Ah, now I see where our signals crossed. I was assuming they'd have to use map_rect to make this work, which is considerably clunkier because it doesn't bind arguments. I'd be in favor of adding a reduce_log_sum_exp function.
Exactly, reduce_log_sum_exp like function is better because we can pass any kind of argument very easily. There is one point of contention though, unlike map_rect that returns a vector, reduce_sum returns a scalar. This means if we have to estimate the probabilities associated with each discrete outcome, we will have to repeat the calculations in the generated quantities block.
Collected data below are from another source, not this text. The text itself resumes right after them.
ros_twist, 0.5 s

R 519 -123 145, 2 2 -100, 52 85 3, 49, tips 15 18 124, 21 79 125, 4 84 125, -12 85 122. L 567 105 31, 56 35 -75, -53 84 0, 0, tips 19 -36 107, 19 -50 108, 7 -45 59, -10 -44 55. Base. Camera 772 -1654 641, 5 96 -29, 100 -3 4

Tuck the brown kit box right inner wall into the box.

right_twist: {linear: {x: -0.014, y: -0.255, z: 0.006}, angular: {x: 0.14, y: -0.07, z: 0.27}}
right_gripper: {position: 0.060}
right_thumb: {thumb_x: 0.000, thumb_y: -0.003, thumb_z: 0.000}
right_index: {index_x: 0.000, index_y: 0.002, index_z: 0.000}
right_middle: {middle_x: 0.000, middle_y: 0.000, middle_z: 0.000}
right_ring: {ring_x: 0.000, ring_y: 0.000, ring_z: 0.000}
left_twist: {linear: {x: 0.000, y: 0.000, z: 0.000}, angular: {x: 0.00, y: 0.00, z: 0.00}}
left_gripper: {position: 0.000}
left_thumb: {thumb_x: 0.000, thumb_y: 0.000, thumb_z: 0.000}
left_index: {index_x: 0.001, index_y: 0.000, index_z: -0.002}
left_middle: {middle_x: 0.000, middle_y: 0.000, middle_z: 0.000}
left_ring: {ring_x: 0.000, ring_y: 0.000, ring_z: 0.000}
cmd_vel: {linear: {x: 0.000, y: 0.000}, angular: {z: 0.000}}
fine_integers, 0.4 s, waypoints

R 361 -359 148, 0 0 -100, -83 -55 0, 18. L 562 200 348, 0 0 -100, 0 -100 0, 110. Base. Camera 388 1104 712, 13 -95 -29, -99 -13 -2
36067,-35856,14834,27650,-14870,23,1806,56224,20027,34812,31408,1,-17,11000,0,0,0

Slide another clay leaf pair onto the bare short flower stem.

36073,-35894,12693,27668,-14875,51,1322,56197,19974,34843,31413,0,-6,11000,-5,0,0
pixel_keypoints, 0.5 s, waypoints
Ideally, we want a reduce function for which it is easy to supply arguments and returns a vector of log-prob-density for each discrete outcome(lq[n]). We can then use log_sum_exp on this output vector lq[n] to update the target and generate probabilities associated with each discrete outcome in the generated quantities block
Ideally, we want a reduce function for which it is easy to supply arguments and returns a vector of log-prob-density for each discrete outcome(lq[n]).
You can try both ways, but we've usually found that repeating calculations in the generated quantities block is faster than adding a bunch of intermediate transformed parameters. That's because generated quantities execute with double arguments and no autodiff. The computational bottleneck in what you suggest is that it makes a much larger autodiff expression graph, which is typically the bottleneck in a Stan program.
Yes, that makes sense. I would be happy with basically anything
@bob-carpenter and @wds15 would it be reasonable to expect this feature could be released in the next release stan 2.31?
Not quite... work has not even started for it and reduce_sum was a huge feature to implement.